JANUARY 23, 1864:
The
Union, having banned trading with Rebel States early in the war, declared that the
Border States of Kentucky and Missouri were no longer subject to the ban as
they were “no longer in rebellion.”
Sharecropping is born:
President
Abraham Lincoln approves a new policy directing plantation owners to recognize
the freedom of their former slaves.
The policy directs that the Freedmen are to be hired and
paid fairly for their labor. Lincoln’s hope is “to re-commence the cultivation
of . . . plantations.” The military is
to ensure compliance with the new system.

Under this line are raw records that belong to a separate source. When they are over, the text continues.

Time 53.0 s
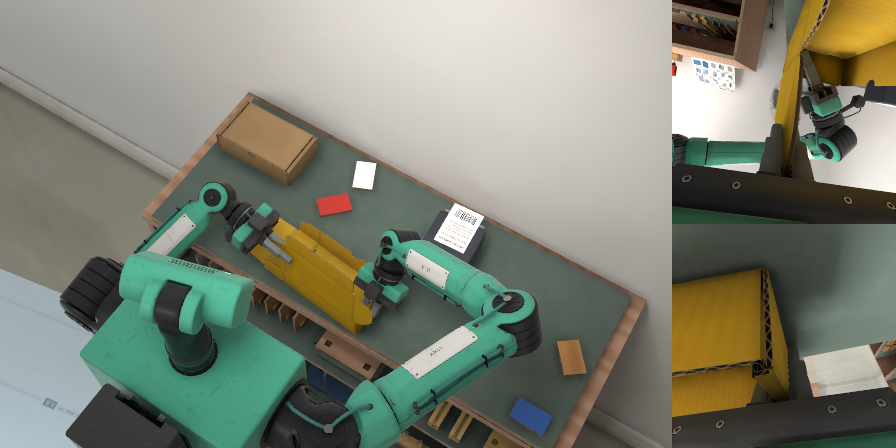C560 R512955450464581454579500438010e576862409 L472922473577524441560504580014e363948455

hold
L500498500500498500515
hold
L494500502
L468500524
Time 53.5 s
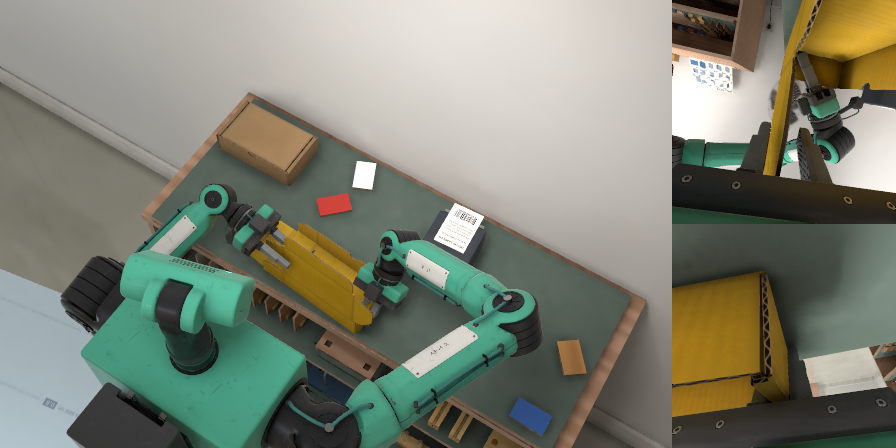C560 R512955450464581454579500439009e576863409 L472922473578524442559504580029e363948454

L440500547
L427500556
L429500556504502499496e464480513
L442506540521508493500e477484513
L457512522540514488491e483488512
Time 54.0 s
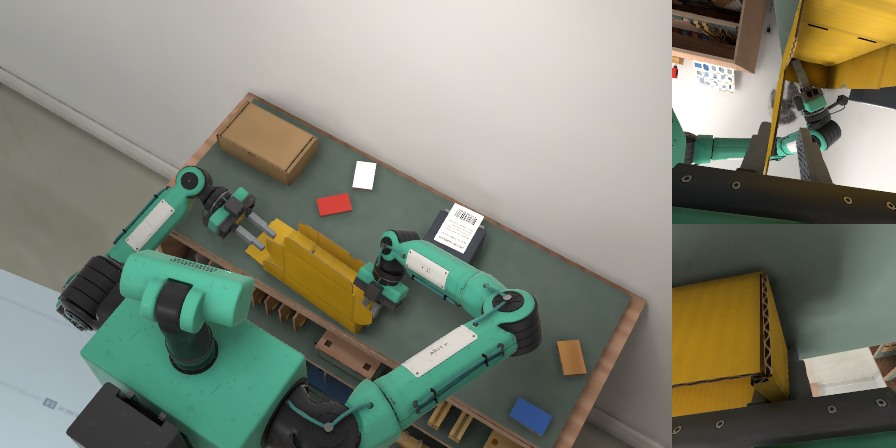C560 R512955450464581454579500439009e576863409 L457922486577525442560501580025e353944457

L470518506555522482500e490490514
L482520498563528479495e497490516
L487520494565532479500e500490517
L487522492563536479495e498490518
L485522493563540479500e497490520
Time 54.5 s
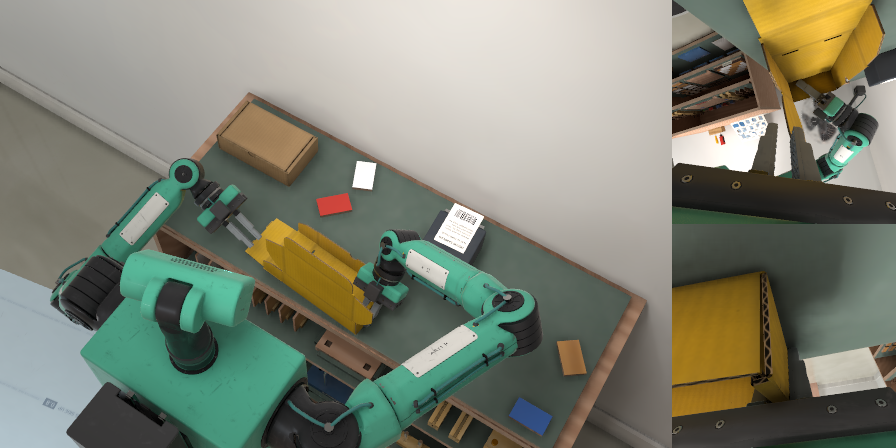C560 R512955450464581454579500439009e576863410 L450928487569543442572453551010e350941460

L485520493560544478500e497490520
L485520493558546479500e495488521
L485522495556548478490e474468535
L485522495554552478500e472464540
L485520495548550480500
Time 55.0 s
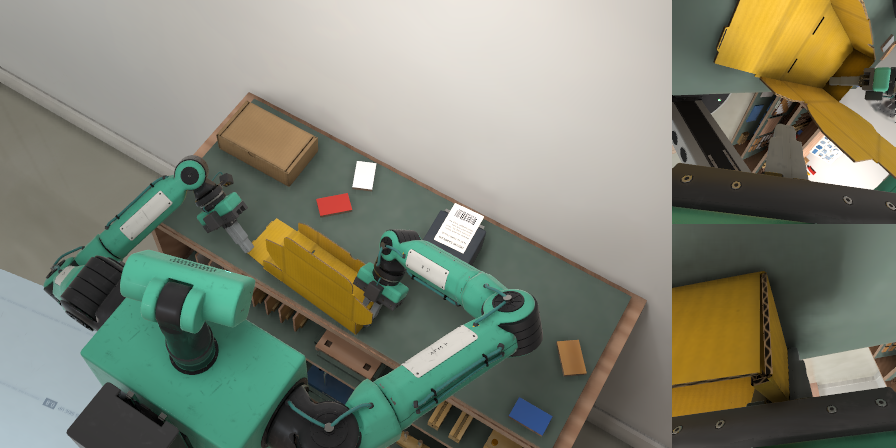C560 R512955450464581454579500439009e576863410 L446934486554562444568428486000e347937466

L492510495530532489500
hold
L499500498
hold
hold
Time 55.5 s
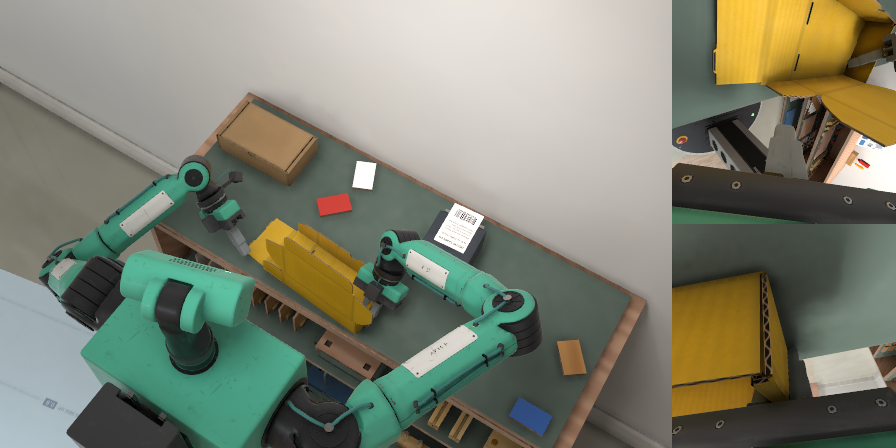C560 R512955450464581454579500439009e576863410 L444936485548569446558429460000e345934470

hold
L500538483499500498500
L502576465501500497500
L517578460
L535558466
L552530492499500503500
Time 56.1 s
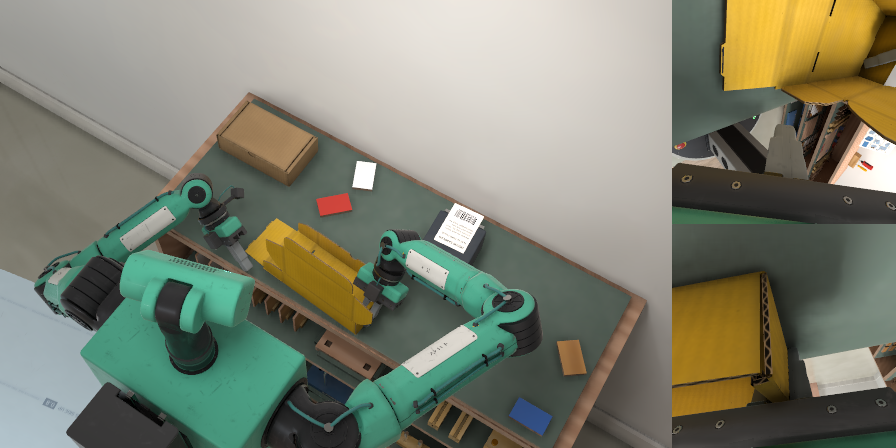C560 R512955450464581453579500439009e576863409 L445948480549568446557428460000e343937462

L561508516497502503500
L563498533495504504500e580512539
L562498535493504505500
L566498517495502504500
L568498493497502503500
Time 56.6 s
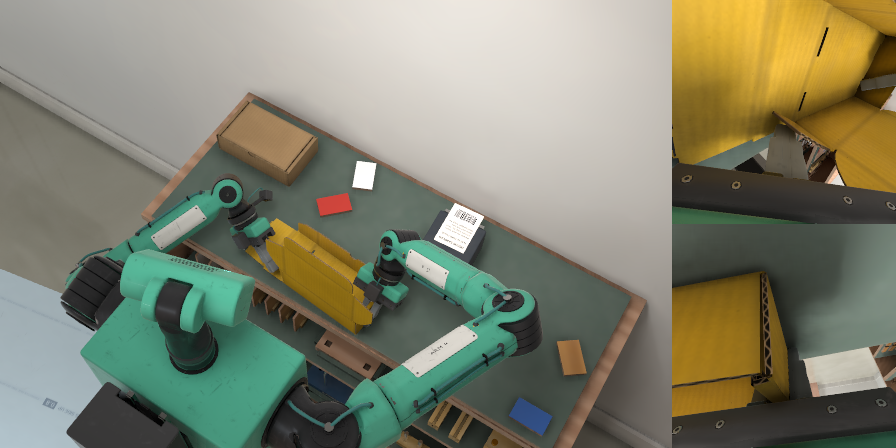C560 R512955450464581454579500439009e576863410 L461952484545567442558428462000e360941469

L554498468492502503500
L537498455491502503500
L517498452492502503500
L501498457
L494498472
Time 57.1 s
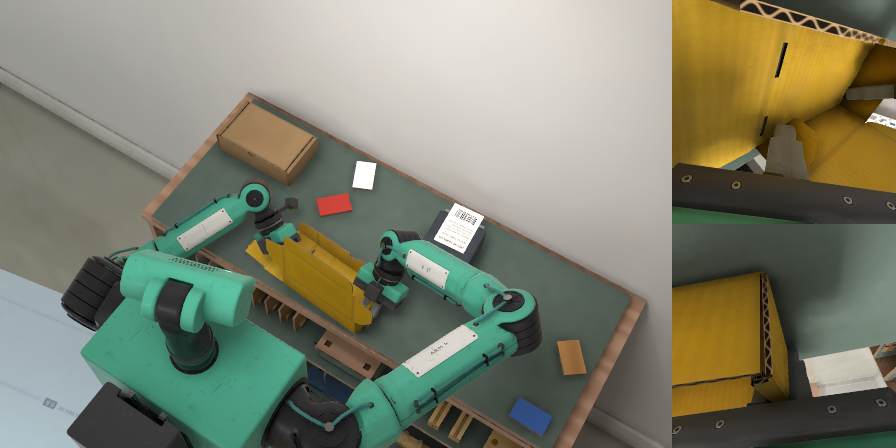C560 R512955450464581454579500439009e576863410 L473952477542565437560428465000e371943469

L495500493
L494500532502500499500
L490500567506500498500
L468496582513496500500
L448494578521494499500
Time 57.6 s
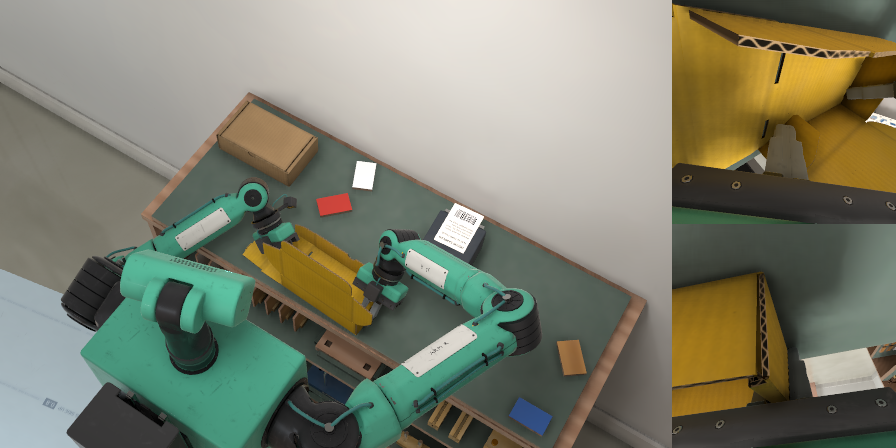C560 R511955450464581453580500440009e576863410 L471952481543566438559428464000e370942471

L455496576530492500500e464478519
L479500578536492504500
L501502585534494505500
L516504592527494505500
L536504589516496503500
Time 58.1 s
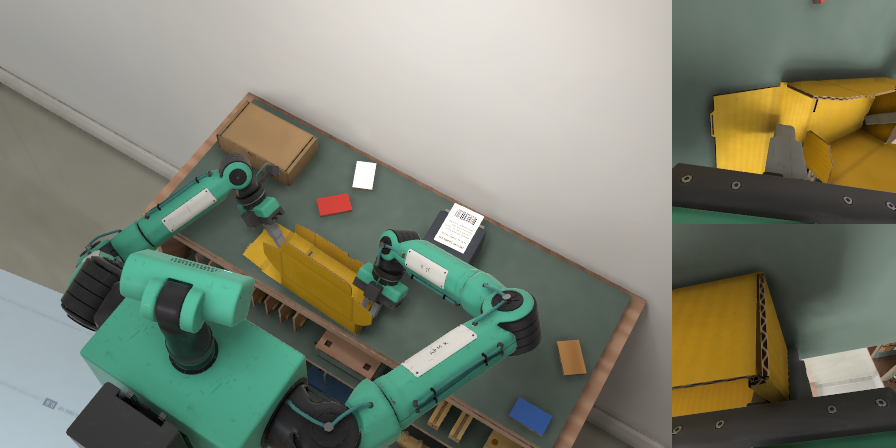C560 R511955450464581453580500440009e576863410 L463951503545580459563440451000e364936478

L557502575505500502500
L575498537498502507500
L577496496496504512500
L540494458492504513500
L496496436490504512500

Most of the white landowners, financially ruined by the war,
can only offer payment-in-kind as a percentage of the crop raised. The newly
freed thus move from slavery to serfdom.
The idea of Unionist slaveholders emancipating their slaves
and then hiring them back as wage-earners had been bruited about for some time. President Lincoln announces that the Federal Government will
subsidize the former slaveowners’ extra expenses in effectuating this plan. Few
people apply for the extra funds, and eventually the offer is discontinued.
The Raleigh Standard
inveigles against the Confederate Congress, the Conscription Act and the suspension
of Habeas Corpus in the South --- in short, the Confederacy has taken all the
steps the Union is taking to win the war. Recognizing that there is no
fundamental difference between the central governments of the two States of
America, United or Confederate, the editor demands to know why:
If the civil law is
to be trampled under foot by the suspension of the writ of habeas corpus, and
every able-bodied man placed in the army from sixteen to sixty-five, — if no
man is to have a hearing before a State Judge, as to the right of the enrolling
officer to seize him, and if the rights of the States are to be ignored and
swept away by the mere creature of the States; the common Government, the
people of North Carolina will take their own affairs into their own hands, and
will proceed, in convention assembled, to vindicate their liberties and their
privileges. They will not submit to a military despotism. They will not submit
to the destruction of their rights, personal and civil, in this or any other
war.… Woe to the official character who shall attempt to turn the arms of the
Confederate soldiers against the people of this State! North Carolina will not
be the slave of either the Congress at Richmond or Washington. She is this day,
as she has been from the first, the keystone of the Confederate arch. If that
stone should fall, the arch will tumble.…
Is it not an outrage
on every principle of free government for men of desperate fortunes, professing
to represent other States on whose soil they dare not set their foot, to make
and enforce odious and oppressive laws on our people?…
Trust them no longer.
Remember their fair promises. The dwellers in the garden of Eden, when they
listened to the tempting promises of Satan, were not worse deceived and ruined
than were the people of the fair, happy, and blooming South when they listened to
the fair promises of those arch deceivers, Yancey,
Wise & Co.
A heretofore
contented, prosperous, and happy people were told by them that we must withdraw
all connection from our Northern taskmasters, who were making us pay one dollar
and fifty cents for shoes, ten cents per yard for shirting, two dollars per
sack for salt, ten cents per pound for sugar, the same for coffee, &c. And
these same reckless men, who are now for putting all into the army, (except for
themselves and a few favorites,) then told us that secession would be
peaceable, and there would be no war; that we were to have a nation of our own,
free from extortioners — a perfect paradise with the tree of life, the cotton
plant, in our midst, before which all nations were to bow down and worship, and
from which rivers of free trade were to flow to the ends of the earth, on the
bosom of which the rich merchandise from every clime was to be freighted and
poured down in our laps free of taxation. How have they deceived us? The blood
of hundreds of thousands of our poor children, smoking from the many
battlefields, and the cries of starving women and children tell the tale. Will
our people be longer deceived by those false prophets and arch-deceivers? Or
will they not command the peace, and staunch these rivers of blood?